How much do scientists currently know about subglacial lakes and the hydrological system of the Antarctic Ice Sheet, and how much would they like to know?

Significant advances have been made in the past 15-20 years. During this time, scientists have developed and implemented the technology that has made it possible to find subglacial lakes and better understand their connection to the broader hydrological system of the Antarctic Ice Sheet. However, I think we currently know a pretty limited amount. The Antarctic continent is 14 million km2, and we haven't been able to investigate all parts of the ice sheet.

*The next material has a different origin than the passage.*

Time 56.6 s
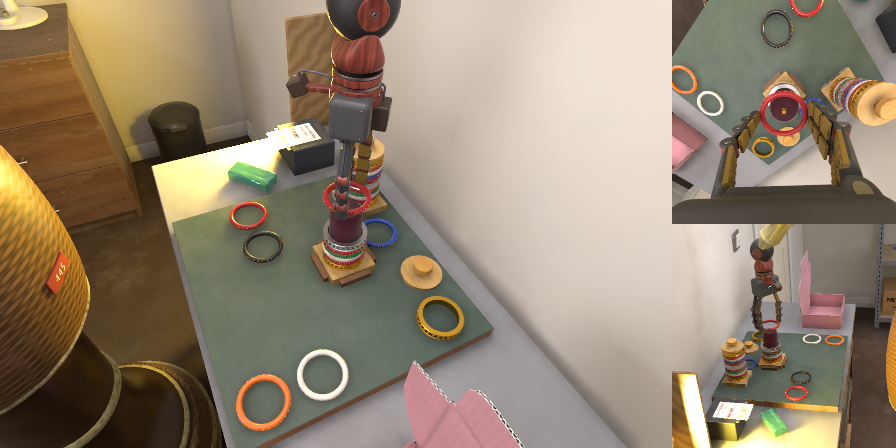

The scientific community has identified about 400 subglacial lakes beneath the ice sheet. There are likely many more, but these unmapped regions of the Antarctic Ice Sheet can only be discovered with additional airborne radio echo sounding surveys.

In certain areas, there's evidence that some subglacial lakes are interconnected. Some lakes fill and drain with water, which has the potential to change ice flow dynamics downstream.

But at the moment, I'd say that we have a relatively limited knowledge of how the hydrology works at the scale of the entire ice sheet. There are certain areas where you have detailed analysis of ice velocity that can be linked to subglacial hydrological changes, as in the case of Byrd Glacier, which I mentioned before. But we don't currently have that level of detailed coverage for the entire ice sheet.

Nonetheless, there's a lot of ongoing research and future research work planned that will help us improve our understanding of the ice sheet's subglacial hydrology.